The climate researchers collected data from the first to the last match day of the 2021/22 season.

In the end it came out: The Berlin foxes had emitted 374 tons of CO2.

The majority of electricity and heat energy in the home game and training hall.

After that, the handball professionals traveled to away games plus hotel accommodation and their own vehicle fleet.

Together with the cooperation partner 1. VfL Potsdam, the foxes came up with 645 tons of CO2 in the past season - that would be 130 million CO2-filled balloons from Berlin and Potsdam rising into the sky.

These emissions were offset by afforestation in the region and in Brazil.

You can read about these figures in the Berlin sustainability report.

The Munich company Climate Partner accompanied the foxes for a year.

Thanks to the compensation, their footprint is now zero – and that should only be the beginning.

Measured, reduced and compensated will continue.

But more and more the focus should be on reduction: no more training camps in the south, but in the Spreewald.

You mean business

Converting the vehicle fleet to e-mobility – including the team bus.

Green electricity in the office, regional catering, shorter showers in the "Foxes Town" training center;

a whole package of measures in the areas of ecological, social and economic sustainability: The foxes mean business.

The Max-Schmeling-Halle already works with 100 percent green electricity.

When Bob Hanning, Stefan Kretzschmar and the new sustainability director Christopher Jahns presented the foxes in mid-August as the "first climate-neutral handball club in the world", everyone in the scene took notice.

When it comes to Hanning, the competition first thinks of good PR for themselves.

But with sustainability, the foxes have taken on a mega-topic of this time.

And, without being missionary, they want to take the league on board: "We are happy to make the foxes case available to everyone," said board member Jahns to the magazine "Handball Inside", "if you have any questions, we are also happy to offer our advice. "

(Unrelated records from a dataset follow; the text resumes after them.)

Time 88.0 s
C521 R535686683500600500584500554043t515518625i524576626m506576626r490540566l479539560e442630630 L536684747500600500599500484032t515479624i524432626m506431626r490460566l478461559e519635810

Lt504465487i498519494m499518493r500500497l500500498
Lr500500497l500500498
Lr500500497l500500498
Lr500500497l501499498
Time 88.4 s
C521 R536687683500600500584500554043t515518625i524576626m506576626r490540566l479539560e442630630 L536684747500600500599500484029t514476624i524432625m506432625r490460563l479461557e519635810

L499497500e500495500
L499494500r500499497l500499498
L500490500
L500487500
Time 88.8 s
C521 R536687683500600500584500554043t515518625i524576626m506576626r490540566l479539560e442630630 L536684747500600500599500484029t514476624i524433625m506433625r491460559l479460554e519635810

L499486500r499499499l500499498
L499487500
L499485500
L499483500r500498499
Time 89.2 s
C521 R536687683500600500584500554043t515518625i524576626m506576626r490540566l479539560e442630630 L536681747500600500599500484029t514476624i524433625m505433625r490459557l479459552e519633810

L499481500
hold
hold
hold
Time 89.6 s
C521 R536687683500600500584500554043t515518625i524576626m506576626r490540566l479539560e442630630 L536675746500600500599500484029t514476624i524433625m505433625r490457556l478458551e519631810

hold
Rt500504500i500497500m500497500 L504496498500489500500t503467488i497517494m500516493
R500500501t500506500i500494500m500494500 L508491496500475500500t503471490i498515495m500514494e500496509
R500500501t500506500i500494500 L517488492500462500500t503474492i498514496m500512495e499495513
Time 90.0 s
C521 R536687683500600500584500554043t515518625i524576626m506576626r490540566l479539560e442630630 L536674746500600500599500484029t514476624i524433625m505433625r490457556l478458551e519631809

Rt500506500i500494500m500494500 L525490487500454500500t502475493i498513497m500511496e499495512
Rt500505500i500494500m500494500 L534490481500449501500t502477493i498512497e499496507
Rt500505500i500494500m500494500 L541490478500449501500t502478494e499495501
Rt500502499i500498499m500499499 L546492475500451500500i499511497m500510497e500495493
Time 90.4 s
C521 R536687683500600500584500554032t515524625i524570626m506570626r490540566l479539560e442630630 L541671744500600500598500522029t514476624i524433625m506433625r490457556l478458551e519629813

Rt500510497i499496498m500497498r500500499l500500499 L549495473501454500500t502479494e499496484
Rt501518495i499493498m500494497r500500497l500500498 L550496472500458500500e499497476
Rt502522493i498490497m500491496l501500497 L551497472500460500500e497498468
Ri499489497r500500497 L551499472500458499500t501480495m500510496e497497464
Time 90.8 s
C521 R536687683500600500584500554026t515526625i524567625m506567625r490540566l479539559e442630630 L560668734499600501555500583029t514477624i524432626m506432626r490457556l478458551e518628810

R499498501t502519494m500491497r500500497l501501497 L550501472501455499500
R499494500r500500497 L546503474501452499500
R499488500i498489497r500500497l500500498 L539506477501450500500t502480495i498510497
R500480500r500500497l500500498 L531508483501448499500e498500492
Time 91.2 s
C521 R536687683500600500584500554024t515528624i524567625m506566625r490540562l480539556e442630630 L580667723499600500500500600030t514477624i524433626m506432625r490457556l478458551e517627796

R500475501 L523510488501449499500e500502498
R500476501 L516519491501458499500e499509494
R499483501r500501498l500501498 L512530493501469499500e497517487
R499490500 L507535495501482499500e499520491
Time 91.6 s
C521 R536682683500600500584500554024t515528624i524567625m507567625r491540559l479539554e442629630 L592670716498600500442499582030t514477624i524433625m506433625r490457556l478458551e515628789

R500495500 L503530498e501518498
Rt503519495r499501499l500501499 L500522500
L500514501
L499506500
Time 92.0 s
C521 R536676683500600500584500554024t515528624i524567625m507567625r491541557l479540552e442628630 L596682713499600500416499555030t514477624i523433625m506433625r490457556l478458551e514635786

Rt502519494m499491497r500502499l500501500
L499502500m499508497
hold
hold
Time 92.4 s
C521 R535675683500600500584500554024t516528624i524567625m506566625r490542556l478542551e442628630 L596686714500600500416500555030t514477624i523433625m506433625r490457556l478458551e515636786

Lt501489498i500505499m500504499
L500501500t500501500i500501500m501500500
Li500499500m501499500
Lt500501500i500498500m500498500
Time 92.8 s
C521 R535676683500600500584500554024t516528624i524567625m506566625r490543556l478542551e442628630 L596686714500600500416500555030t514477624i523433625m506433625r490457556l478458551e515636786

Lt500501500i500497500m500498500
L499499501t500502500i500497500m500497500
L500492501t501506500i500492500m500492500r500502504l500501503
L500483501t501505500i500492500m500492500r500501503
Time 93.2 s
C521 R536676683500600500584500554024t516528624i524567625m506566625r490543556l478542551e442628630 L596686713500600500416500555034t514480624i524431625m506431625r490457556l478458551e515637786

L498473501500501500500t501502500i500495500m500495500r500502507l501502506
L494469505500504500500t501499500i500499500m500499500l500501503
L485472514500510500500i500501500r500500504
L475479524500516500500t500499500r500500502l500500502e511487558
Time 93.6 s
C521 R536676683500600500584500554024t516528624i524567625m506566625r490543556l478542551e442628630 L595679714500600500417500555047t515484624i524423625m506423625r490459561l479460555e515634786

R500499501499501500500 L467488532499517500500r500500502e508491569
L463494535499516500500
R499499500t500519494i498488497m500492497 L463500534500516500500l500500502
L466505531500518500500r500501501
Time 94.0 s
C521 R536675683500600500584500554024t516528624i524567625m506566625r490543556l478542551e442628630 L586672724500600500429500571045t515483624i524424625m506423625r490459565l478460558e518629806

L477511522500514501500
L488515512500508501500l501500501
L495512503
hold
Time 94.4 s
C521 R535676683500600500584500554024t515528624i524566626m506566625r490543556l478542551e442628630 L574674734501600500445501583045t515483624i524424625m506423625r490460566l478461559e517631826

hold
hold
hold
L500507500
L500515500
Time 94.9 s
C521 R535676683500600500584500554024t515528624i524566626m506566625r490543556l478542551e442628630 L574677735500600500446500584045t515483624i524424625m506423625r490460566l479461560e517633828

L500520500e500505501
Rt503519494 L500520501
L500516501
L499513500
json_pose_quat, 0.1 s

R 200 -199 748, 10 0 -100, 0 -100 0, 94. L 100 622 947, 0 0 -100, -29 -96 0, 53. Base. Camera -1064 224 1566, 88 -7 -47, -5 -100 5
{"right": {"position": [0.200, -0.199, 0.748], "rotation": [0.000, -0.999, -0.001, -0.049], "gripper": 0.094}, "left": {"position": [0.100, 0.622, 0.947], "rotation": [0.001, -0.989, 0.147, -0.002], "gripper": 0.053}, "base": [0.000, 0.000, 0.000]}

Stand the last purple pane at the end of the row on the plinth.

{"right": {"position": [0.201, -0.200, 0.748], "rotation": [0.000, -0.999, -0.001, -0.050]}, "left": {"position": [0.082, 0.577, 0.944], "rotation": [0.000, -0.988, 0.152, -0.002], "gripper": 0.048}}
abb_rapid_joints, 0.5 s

Sebastian Frecke listened to the news from Berlin.

He expressly welcomes the commitment – ​​and hopes that many clubs will follow suit.

Referring to the Handball Bundesliga (HBL), the managing director of HSV Hamburg says: “Anyone who is still turning a blind eye to the topic of sustainability is acting out of touch with reality.

I believe that in the future we will have to meet license requirements in terms of sustainability.

The issue of sustainability will come even more into focus as a result of the current energy crisis.”

Frecke is currently looking for a service provider for HSV who, like the foxes, measures seasonal CO2 emissions.

That costs money - and that's scarce everywhere in handball.

Frecke says: "No manager of the Handball Bundesliga can easily say: I take 200,000 euros from the squad money for a sustainability campaign.

Everything is too tightly knitted for that.”

Even the choice of sponsors shows how ambivalent the topic can be: With Hapag-Lloyd and Eurowings, Hamburg has big sponsors from the transport sector.

Marine diesel, kerosene: You only have to name these terms to recognize the tension in which a manager like Frecke moves.

Who would say "no" to that - with all awareness of sustainability that Frecke has, who says: "I see more potential and opportunities for us in the topic".

Starting with smaller steps can be the right way - after completing the training, an employee in the office will mainly deal with the topic of sustainability.

That's quite a step for such a medium-sized club.

The courage also stems from the fact that Frecke and his office colleagues are currently giving HSV a better image - the times as a loud-mouthed club from the successful years with President Andreas Rudolph at the top are long gone.

Frecke wants a contemporary association that knows the answers to the questions of sustainability, digitization and diversity and that becomes the backdrop to many fantasies in a colorful metropolis like Hamburg.

In addition, the manager has no doubts that all competitors will benefit from pushing sustainability efforts: “Altruism is not enough to drive us.

Sustainability is a topic that attracts sponsors and viewers.”